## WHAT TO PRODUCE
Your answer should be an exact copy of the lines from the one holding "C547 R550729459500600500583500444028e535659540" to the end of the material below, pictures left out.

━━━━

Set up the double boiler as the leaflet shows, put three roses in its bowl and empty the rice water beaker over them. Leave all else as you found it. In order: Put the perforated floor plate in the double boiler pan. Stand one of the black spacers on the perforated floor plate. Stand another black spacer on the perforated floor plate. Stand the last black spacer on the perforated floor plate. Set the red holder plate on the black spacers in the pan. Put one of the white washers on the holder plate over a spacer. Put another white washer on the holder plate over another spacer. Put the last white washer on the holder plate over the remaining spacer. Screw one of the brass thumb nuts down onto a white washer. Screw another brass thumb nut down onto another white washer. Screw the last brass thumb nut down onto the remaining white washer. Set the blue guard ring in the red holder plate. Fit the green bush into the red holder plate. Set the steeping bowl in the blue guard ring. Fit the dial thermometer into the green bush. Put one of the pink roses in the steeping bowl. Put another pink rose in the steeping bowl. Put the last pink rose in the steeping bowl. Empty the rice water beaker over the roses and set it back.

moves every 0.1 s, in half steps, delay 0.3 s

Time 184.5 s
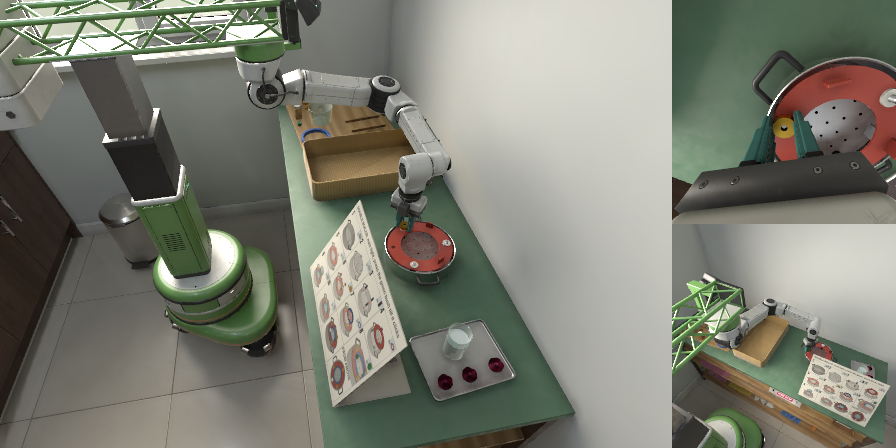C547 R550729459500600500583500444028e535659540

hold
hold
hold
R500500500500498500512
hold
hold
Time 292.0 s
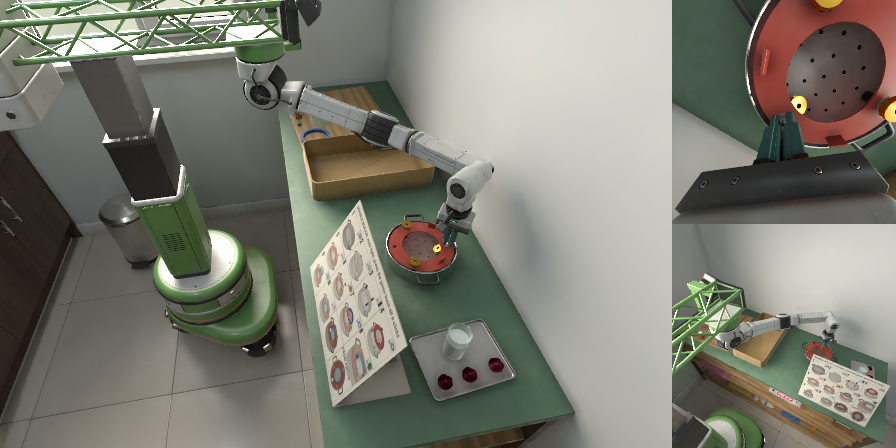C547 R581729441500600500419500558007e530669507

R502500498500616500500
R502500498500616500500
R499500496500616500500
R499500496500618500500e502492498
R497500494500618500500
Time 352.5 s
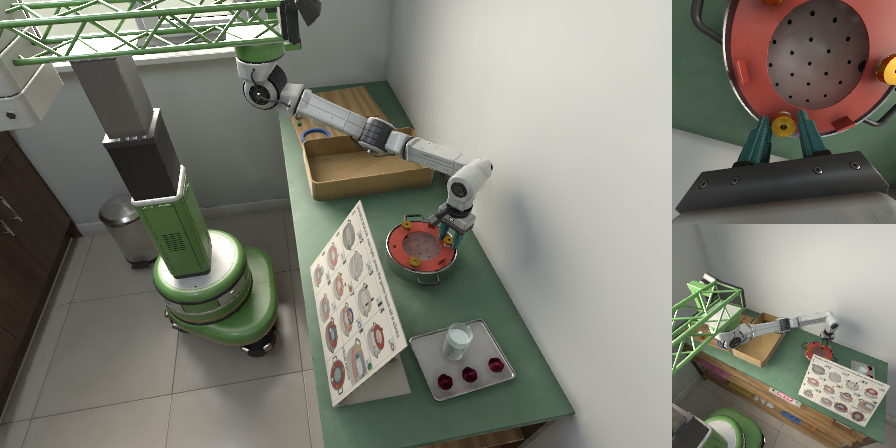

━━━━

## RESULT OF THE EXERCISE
C547 R550729459500600500583500444028e535659540

hold
hold
hold
R500500500500498500512
hold
hold
Time 292.0 s
C547 R581729441500600500419500558007e530669507

R502500498500616500500
R502500498500616500500
R499500496500616500500
R499500496500618500500e502492498
R497500494500618500500
Time 352.5 s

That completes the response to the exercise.